On Friday, the former high-flying fund manager said in a market update that its total funds under management had dropped from $39 billion in August to $35 billion in September. It reported $2 billion in net outflows for the month, driven by $1.7 billion in institutional investor outflows.
Magellan chief executive David George is pursuing a goal to reach $100 billion in funds under management by 2027.Credit: Magellan
Last year, the company had $61.4 billion in funds under management in June and $115 billion in mid-2021. Shares in Magellan plunged 19.4 per cent to $7.10 a share in afternoon trading.
Morningstar equity analyst Shaun Ler said the share price movement was likely a result of the fund’s inconsistent performance in its global strategy, which lagged benchmarks. But he said conditions for equities in general had been tough because of uncertainty around interest rate hikes and inflation.
“My guess is the drag on flows for asset managers will continue so long as the uncertainty around interest rates and inflation persists, as you could get investors who simply want to move away from equities in addition to those who are concerned about Magellan’s performance,” he said.
Magellan’s flagship global equities portfolio saw the biggest decline in funds under management, dropping from $18.6 billion in August to $15.3 billion in September.
Ler said institutional outflows were “disappointingly high” – with a fall from $21.5 billion in funds under management in August to $18.8 billion in September – but that retail outflows were less than he expected.
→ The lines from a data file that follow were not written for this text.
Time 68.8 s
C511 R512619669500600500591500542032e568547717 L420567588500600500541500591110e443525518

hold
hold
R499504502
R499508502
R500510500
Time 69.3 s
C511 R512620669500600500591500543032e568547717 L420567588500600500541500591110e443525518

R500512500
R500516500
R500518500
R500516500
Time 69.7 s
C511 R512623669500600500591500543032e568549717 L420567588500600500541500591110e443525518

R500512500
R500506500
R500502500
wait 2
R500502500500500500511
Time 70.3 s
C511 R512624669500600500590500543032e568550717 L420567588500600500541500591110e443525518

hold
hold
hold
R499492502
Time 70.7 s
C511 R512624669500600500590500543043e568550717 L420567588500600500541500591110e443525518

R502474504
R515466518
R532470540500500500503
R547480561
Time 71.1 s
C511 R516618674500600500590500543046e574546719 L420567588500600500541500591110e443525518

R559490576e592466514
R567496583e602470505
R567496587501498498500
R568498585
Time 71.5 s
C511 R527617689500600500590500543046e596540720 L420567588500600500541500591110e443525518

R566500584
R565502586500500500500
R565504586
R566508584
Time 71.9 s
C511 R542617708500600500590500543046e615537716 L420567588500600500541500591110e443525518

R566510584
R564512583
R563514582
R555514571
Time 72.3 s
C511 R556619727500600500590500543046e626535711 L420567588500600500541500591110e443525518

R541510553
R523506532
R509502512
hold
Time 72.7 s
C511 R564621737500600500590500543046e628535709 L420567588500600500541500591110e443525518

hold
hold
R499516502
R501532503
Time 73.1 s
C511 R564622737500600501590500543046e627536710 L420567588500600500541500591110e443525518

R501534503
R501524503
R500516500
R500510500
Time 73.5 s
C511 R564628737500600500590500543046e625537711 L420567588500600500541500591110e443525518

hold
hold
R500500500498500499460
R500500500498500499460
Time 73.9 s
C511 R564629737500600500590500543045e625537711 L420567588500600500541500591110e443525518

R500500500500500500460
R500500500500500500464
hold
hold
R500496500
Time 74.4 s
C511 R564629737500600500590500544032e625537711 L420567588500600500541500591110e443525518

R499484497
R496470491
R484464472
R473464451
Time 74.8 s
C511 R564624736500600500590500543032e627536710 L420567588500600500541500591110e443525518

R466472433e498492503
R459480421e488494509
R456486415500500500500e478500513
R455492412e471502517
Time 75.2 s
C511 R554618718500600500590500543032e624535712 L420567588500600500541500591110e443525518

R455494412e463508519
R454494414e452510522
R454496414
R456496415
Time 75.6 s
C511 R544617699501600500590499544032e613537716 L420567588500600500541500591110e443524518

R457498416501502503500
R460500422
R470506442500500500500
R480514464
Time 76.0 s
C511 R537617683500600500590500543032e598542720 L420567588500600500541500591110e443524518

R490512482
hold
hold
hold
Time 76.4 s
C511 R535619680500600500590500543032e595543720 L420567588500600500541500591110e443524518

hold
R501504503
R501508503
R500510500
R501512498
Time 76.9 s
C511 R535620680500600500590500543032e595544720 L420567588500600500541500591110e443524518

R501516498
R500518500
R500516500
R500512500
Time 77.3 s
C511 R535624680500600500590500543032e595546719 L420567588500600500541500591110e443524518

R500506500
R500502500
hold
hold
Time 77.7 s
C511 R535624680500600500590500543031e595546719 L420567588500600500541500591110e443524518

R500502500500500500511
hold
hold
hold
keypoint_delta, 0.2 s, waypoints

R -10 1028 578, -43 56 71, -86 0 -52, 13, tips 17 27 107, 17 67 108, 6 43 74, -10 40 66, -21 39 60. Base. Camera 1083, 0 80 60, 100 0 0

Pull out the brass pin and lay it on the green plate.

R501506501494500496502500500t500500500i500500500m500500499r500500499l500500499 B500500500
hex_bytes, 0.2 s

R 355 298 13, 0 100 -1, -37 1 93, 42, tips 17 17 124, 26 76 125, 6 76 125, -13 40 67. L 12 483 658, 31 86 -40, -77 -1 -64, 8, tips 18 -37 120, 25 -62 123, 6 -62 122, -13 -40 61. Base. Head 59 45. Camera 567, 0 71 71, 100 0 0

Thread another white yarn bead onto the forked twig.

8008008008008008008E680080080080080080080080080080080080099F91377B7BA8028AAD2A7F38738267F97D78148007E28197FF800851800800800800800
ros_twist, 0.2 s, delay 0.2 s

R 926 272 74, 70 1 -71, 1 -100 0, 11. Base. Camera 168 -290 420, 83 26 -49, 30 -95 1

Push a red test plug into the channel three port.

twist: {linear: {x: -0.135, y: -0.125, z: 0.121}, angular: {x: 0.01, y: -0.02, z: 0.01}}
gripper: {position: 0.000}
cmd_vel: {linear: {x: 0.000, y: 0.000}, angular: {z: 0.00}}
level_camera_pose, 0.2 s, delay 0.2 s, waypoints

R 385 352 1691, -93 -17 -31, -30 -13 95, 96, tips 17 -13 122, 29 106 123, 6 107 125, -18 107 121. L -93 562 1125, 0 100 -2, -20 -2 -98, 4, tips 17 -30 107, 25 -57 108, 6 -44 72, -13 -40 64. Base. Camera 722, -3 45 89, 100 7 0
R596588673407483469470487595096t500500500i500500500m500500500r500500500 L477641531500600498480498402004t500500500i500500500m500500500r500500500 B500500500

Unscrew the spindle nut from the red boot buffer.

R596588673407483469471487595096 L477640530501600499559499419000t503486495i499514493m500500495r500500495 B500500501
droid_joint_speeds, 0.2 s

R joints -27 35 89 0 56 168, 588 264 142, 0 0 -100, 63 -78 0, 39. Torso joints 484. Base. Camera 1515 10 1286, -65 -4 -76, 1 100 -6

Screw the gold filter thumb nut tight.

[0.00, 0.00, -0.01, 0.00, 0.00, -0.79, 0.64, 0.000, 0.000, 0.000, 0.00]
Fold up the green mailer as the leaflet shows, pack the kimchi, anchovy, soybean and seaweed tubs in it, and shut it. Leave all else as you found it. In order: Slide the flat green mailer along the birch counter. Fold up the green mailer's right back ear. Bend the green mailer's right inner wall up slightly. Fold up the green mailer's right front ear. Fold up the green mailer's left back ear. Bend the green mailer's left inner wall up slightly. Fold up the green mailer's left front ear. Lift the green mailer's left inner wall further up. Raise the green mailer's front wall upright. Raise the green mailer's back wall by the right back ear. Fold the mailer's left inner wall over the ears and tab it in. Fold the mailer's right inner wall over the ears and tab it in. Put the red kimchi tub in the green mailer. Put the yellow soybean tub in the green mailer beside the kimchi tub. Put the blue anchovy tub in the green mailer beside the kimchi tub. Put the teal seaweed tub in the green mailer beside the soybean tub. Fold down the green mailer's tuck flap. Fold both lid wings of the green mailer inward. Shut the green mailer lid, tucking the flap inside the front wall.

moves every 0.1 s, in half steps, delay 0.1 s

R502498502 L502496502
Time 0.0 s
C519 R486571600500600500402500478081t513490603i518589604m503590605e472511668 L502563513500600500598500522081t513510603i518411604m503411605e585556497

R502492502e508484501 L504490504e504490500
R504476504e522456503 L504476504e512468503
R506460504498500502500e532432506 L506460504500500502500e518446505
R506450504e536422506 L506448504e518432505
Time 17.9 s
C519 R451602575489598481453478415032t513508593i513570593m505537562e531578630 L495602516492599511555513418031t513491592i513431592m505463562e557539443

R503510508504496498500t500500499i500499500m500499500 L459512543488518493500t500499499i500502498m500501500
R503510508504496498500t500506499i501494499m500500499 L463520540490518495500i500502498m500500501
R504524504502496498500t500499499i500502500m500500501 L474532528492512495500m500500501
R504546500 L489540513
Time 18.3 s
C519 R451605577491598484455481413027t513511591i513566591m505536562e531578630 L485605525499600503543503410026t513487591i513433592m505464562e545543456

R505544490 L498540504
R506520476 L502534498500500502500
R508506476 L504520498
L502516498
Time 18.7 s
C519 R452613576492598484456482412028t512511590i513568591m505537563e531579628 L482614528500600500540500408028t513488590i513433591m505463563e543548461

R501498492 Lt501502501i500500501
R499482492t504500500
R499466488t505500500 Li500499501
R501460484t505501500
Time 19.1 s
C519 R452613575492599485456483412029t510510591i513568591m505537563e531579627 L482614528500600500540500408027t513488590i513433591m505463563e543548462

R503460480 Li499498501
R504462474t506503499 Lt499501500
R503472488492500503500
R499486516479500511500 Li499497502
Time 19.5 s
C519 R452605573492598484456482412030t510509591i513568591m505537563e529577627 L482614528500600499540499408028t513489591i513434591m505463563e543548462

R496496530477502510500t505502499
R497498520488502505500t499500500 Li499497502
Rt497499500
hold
Retail funds under management fell from $17.5 billion to $16.2 billion.
Managing director of activist fund Sandon Capital, Gabriel Radzyminski, who has pushed for Magellan to return capital to shareholders, said he wasn’t concerned about the impact of sharemarket movements on the company’s latest results, but said the continued outflows were concerning.
“Funds under management can rise and fall with markets, but David George, the new CEO, has been in the role for over a year, and the outflows from retail and institutional investors are continuing to hit Magellan,” he said.
Radzyminski said he still stood by the need for Magellan to return capital to shareholders, but that the company also needed a clear commitment to cutting costs.
“Magellan has not bought back its shares since December last year,” he said. “If the company and board sees its shares are cheap, why would they not want to buy them back? They’ve revised down their cost guidance, but with fund outflows continuing, there’s got to be a further commitment to cost-cutting.”
Radzyminski said Magellan’s target to return funds under management to $100 billion by 2027 was “delusional”, and that pursuing acquisitions was not a viable solution.
“Companies can grow through a combination of organic or inorganic growth but if you look at Perpetual, they’ve grown from acquisitions, but their share price hasn’t necessarily recovered,” he said. “Our internal scenario is that Magellan’s funds under management will continue to decline while they pursue their current strategy,” he said.